If these elderly patients are like my mother-in-law, she passed away due to other things only 3 years after her VR. How do you tell a valve's long term viability with "elderly patients?" You cannot. Just because it works with elderly high risk patients, does not mean it will be proven better in low risk people in their prime of life. There is still a lot of work and years ahead.
 
"TAVI will revolutionize OHS"

We hope.

The purpose of clinical trials is to determine if the procedure is safe, effective and better than existing treatment. From the link it was "45 Valve-in-Valve surgeries performed in elderly patients". This has no bearing on people in their 20s to 60s, other than to provide hope...possibly false hope.

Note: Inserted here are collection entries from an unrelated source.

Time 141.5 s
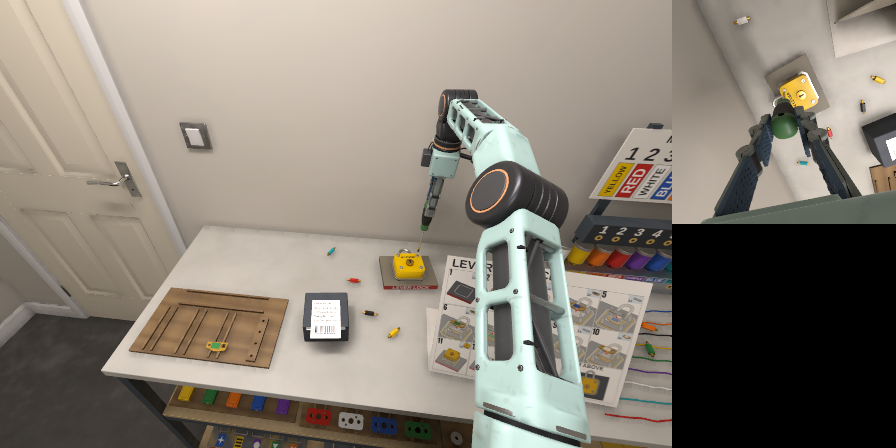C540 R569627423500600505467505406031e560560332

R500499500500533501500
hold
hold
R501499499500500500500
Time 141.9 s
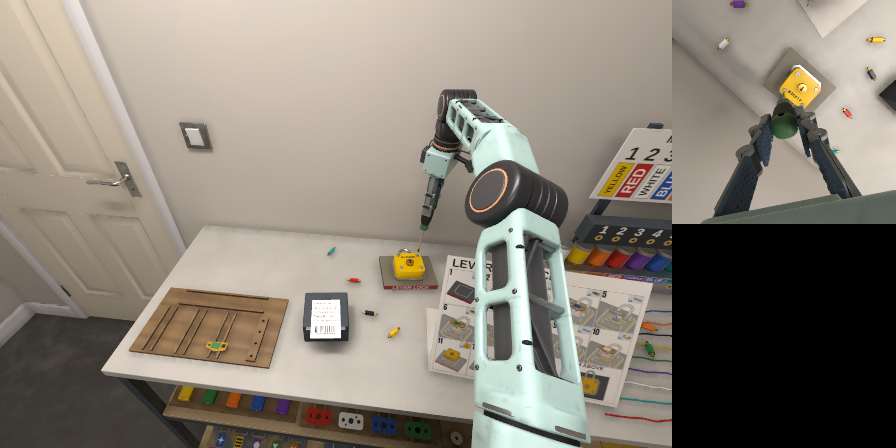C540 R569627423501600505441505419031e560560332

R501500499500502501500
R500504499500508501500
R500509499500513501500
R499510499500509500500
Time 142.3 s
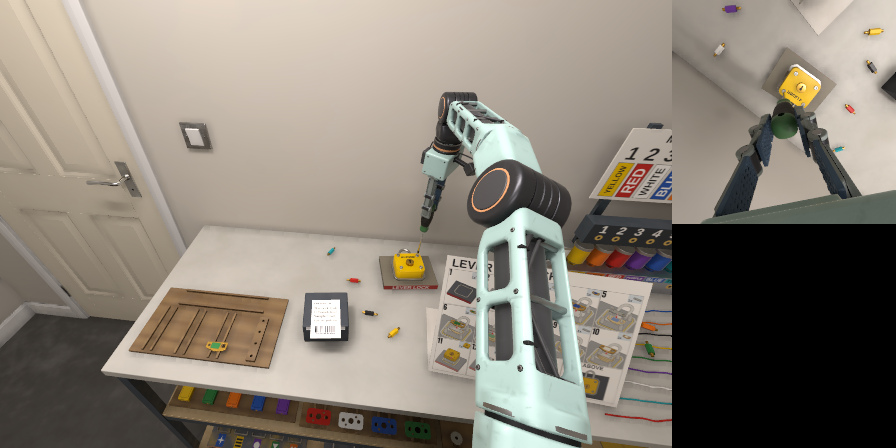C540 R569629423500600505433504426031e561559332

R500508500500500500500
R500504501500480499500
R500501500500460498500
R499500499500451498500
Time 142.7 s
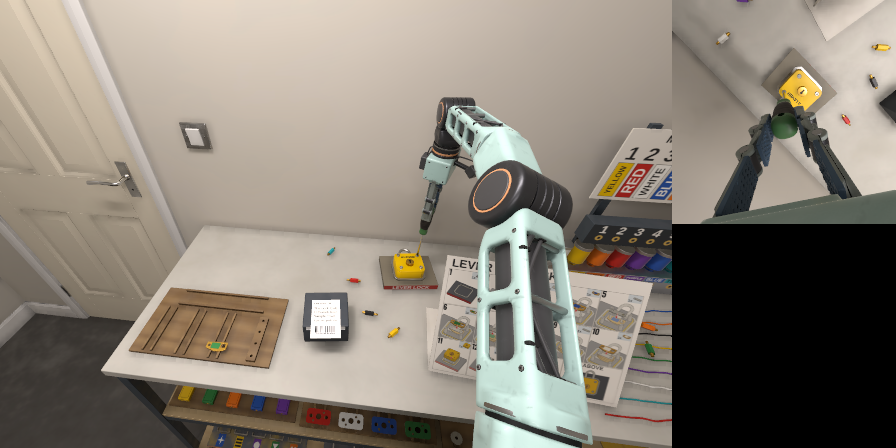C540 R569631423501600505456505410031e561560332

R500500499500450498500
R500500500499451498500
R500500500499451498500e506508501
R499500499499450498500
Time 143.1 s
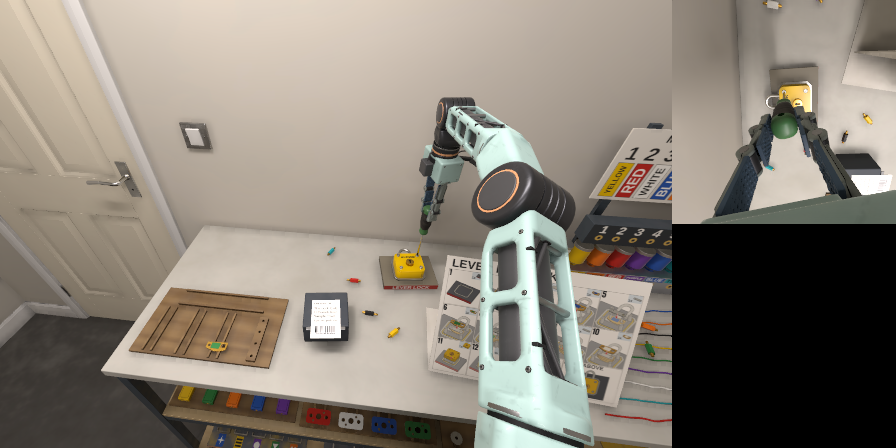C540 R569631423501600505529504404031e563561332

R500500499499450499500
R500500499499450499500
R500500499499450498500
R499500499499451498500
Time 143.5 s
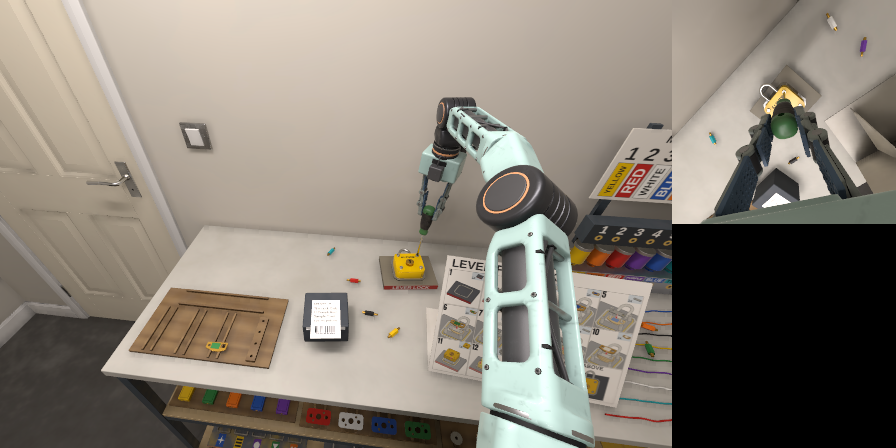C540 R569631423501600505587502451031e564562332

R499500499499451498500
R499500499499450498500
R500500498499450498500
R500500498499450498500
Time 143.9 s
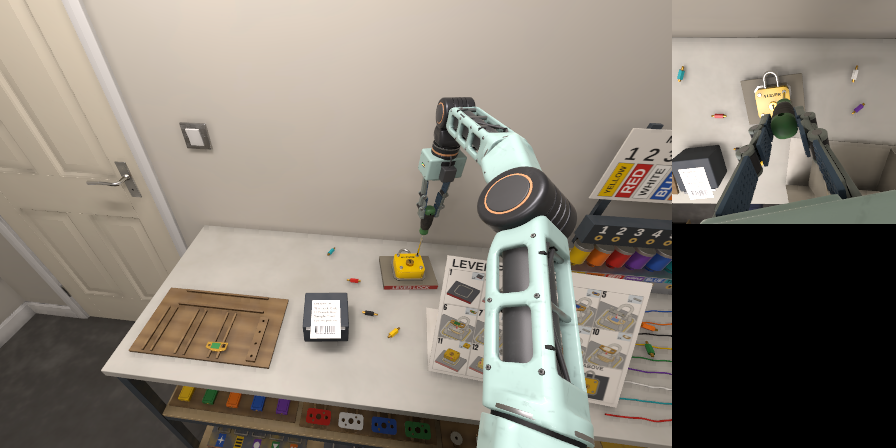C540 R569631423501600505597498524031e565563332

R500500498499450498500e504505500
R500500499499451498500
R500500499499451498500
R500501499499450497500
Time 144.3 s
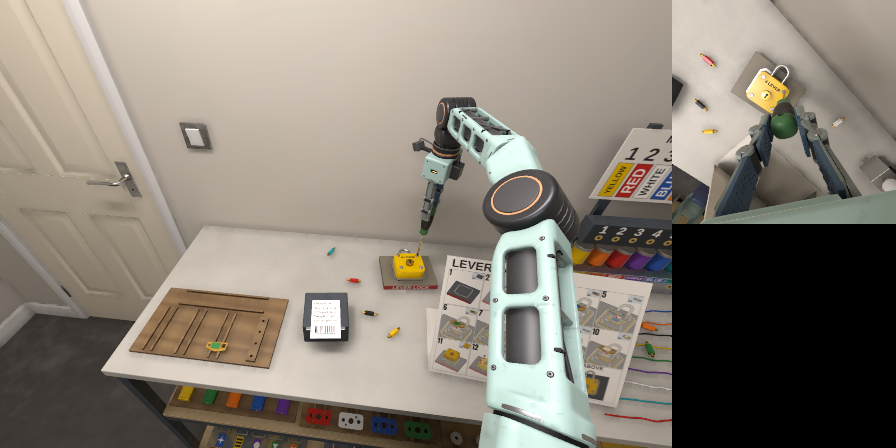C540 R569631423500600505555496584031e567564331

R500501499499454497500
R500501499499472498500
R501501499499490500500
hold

If these elderly patients are like my mother-in-law, she passed away due to other things only 3 years after her VR. How do you tell a valve's long term viability with "elderly patients?" You cannot. Just because it works with elderly high risk patients, does not mean it will be proven better in low risk people in their prime of life. There is still a lot of work and years ahead.
Yes, so far only uses of this is among elderly and high-risk who could not withstand traditional surgery. Five years ago, I heard the same thing here: oh, they'll all be catheter replaced in the future. Five years later, there's no change in TAVI being used only for elderly and high risk.

The problem is we don't know when that future will be, and even if it is common, my hunch is not everyone will be a good candidate.

I would not base my decision of valve choice on what might be available when next one is needed and if I might be a candidate for that.
 
Agreed, we cannot predict the future, but I am an optimist. I am not a cardiologist but I believe minimally invasive open heart surgery was not an option perhaps 15 years ago, but it has evolved into an alternative surgical approach today provided the candidate meets the requirements -- I hope the same for TAVI. Nita
 
Hi

...but I believe minimally invasive open heart surgery was not an option perhaps 15 years ago, but it has evolved into an alternative surgical approach today provided the candidate meets the requirements -- I hope the same for TAVI. Nita


I'm a little lost, what is minimally invasive Open Heart Surgery?